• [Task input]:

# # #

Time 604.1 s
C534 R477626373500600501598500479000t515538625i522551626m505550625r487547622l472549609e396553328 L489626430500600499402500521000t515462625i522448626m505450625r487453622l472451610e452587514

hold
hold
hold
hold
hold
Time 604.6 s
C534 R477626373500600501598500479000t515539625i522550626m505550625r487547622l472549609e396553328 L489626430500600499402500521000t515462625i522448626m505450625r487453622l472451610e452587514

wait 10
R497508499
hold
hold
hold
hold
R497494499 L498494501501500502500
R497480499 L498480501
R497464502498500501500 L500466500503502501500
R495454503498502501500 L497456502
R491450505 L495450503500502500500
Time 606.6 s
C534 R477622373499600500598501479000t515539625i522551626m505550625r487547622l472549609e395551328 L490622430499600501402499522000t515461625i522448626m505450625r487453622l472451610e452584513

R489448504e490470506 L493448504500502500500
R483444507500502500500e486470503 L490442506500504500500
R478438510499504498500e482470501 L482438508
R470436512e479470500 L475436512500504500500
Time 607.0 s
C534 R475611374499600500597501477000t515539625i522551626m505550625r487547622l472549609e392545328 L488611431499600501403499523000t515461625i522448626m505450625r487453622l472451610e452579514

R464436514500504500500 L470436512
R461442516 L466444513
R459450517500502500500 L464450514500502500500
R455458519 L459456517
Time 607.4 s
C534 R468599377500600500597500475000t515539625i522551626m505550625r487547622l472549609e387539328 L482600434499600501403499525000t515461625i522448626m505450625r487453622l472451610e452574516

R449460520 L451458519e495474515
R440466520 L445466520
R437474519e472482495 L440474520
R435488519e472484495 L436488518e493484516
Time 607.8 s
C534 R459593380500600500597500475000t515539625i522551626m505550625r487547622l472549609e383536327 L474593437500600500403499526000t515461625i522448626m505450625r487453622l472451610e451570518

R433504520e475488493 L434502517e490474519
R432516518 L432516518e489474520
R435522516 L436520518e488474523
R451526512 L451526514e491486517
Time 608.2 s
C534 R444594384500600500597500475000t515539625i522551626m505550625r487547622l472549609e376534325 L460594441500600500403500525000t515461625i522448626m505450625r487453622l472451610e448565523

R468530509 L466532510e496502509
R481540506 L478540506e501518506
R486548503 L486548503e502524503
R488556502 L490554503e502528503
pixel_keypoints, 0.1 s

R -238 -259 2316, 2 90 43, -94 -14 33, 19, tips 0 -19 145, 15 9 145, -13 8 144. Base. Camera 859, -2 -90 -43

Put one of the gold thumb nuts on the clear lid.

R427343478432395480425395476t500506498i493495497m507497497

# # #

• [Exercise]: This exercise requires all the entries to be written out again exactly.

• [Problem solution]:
Time 604.1 s
C534 R477626373500600501598500479000t515538625i522551626m505550625r487547622l472549609e396553328 L489626430500600499402500521000t515462625i522448626m505450625r487453622l472451610e452587514

hold
hold
hold
hold
hold
Time 604.6 s
C534 R477626373500600501598500479000t515539625i522550626m505550625r487547622l472549609e396553328 L489626430500600499402500521000t515462625i522448626m505450625r487453622l472451610e452587514

wait 10
R497508499
hold
hold
hold
hold
R497494499 L498494501501500502500
R497480499 L498480501
R497464502498500501500 L500466500503502501500
R495454503498502501500 L497456502
R491450505 L495450503500502500500
Time 606.6 s
C534 R477622373499600500598501479000t515539625i522551626m505550625r487547622l472549609e395551328 L490622430499600501402499522000t515461625i522448626m505450625r487453622l472451610e452584513

R489448504e490470506 L493448504500502500500
R483444507500502500500e486470503 L490442506500504500500
R478438510499504498500e482470501 L482438508
R470436512e479470500 L475436512500504500500
Time 607.0 s
C534 R475611374499600500597501477000t515539625i522551626m505550625r487547622l472549609e392545328 L488611431499600501403499523000t515461625i522448626m505450625r487453622l472451610e452579514

R464436514500504500500 L470436512
R461442516 L466444513
R459450517500502500500 L464450514500502500500
R455458519 L459456517
Time 607.4 s
C534 R468599377500600500597500475000t515539625i522551626m505550625r487547622l472549609e387539328 L482600434499600501403499525000t515461625i522448626m505450625r487453622l472451610e452574516

R449460520 L451458519e495474515
R440466520 L445466520
R437474519e472482495 L440474520
R435488519e472484495 L436488518e493484516
Time 607.8 s
C534 R459593380500600500597500475000t515539625i522551626m505550625r487547622l472549609e383536327 L474593437500600500403499526000t515461625i522448626m505450625r487453622l472451610e451570518

R433504520e475488493 L434502517e490474519
R432516518 L432516518e489474520
R435522516 L436520518e488474523
R451526512 L451526514e491486517
Time 608.2 s
C534 R444594384500600500597500475000t515539625i522551626m505550625r487547622l472549609e376534325 L460594441500600500403500525000t515461625i522448626m505450625r487453622l472451610e448565523

R468530509 L466532510e496502509
R481540506 L478540506e501518506
R486548503 L486548503e502524503
R488556502 L490554503e502528503
pixel_keypoints, 0.1 s

R -238 -259 2316, 2 90 43, -94 -14 33, 19, tips 0 -19 145, 15 9 145, -13 8 144. Base. Camera 859, -2 -90 -43

Put one of the gold thumb nuts on the clear lid.

R427343478432395480425395476t500506498i493495497m507497497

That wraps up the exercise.